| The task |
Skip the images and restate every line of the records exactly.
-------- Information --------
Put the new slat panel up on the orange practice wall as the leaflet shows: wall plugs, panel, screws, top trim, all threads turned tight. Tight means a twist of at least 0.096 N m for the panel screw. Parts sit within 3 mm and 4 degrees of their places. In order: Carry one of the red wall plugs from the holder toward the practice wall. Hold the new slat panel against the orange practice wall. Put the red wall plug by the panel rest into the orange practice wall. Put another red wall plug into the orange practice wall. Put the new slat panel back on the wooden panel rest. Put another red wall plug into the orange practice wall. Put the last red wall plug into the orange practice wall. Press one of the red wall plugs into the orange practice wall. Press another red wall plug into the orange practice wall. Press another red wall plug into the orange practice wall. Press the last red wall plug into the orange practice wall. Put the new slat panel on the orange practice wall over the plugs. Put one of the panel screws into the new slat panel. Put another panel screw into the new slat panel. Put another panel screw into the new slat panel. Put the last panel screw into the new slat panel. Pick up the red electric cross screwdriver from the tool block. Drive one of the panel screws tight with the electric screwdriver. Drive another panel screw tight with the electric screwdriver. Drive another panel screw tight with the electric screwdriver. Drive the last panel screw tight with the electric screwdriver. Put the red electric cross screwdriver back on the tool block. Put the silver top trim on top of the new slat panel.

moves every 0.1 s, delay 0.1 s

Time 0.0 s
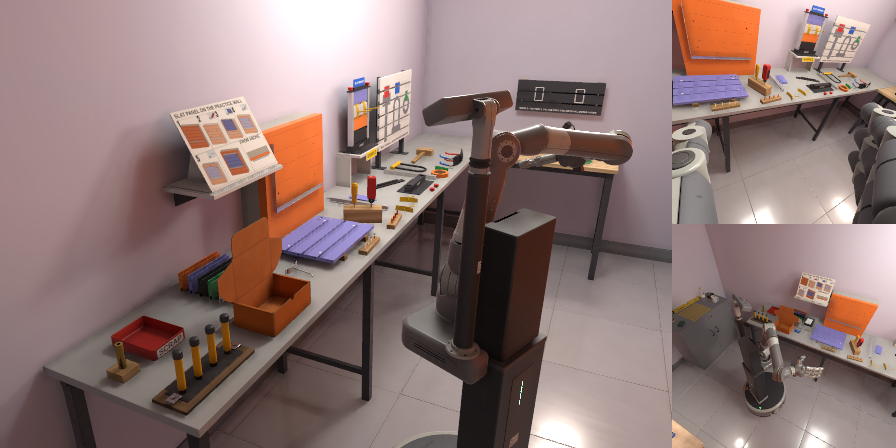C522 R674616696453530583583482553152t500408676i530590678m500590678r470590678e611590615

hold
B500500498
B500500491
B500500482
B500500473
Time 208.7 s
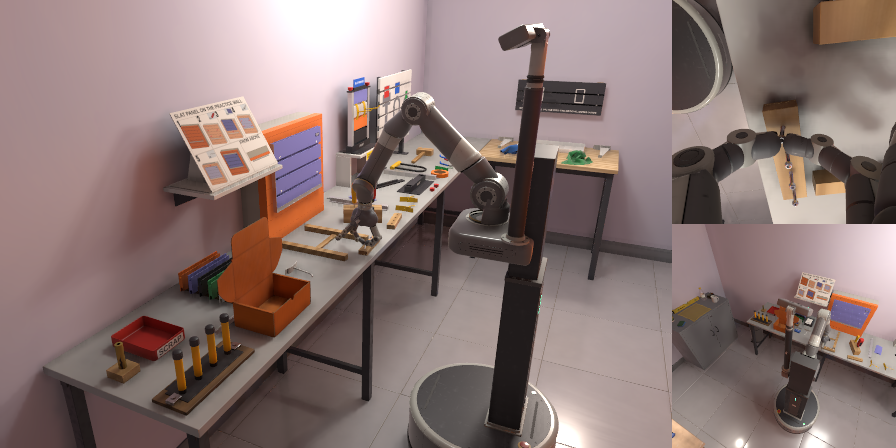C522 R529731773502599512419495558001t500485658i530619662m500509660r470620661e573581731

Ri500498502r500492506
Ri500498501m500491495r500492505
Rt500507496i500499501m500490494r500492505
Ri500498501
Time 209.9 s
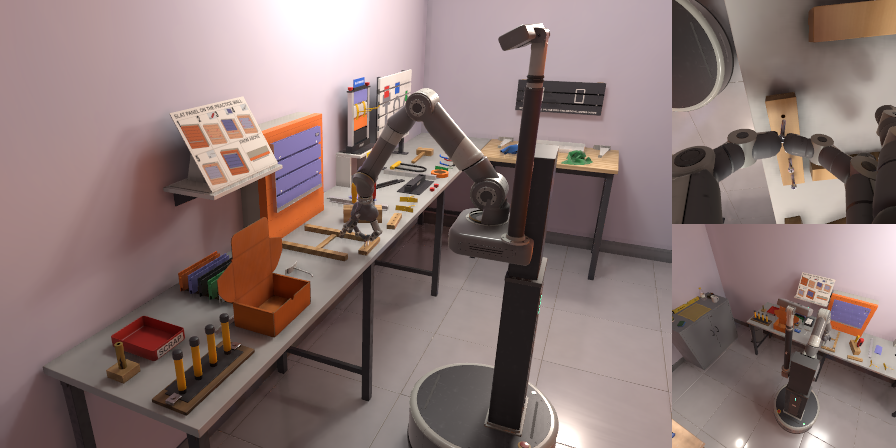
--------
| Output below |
Put the new slat panel up on the orange practice wall as the leaflet shows: wall plugs, panel, screws, top trim, all threads turned tight. Tight means a twist of at least 0.096 N m for the panel screw. Parts sit within 3 mm and 4 degrees of their places. In order: Carry one of the red wall plugs from the holder toward the practice wall. Hold the new slat panel against the orange practice wall. Put the red wall plug by the panel rest into the orange practice wall. Put another red wall plug into the orange practice wall. Put the new slat panel back on the wooden panel rest. Put another red wall plug into the orange practice wall. Put the last red wall plug into the orange practice wall. Press one of the red wall plugs into the orange practice wall. Press another red wall plug into the orange practice wall. Press another red wall plug into the orange practice wall. Press the last red wall plug into the orange practice wall. Put the new slat panel on the orange practice wall over the plugs. Put one of the panel screws into the new slat panel. Put another panel screw into the new slat panel. Put another panel screw into the new slat panel. Put the last panel screw into the new slat panel. Pick up the red electric cross screwdriver from the tool block. Drive one of the panel screws tight with the electric screwdriver. Drive another panel screw tight with the electric screwdriver. Drive another panel screw tight with the electric screwdriver. Drive the last panel screw tight with the electric screwdriver. Put the red electric cross screwdriver back on the tool block. Put the silver top trim on top of the new slat panel.

moves every 0.1 s, delay 0.1 s

Time 0.0 s
C522 R674616696453530583583482553152t500408676i530590678m500590678r470590678e611590615

hold
B500500498
B500500491
B500500482
B500500473
Time 208.7 s
C522 R529731773502599512419495558001t500485658i530619662m500509660r470620661e573581731

Ri500498502r500492506
Ri500498501m500491495r500492505
Rt500507496i500499501m500490494r500492505
Ri500498501
Time 209.9 s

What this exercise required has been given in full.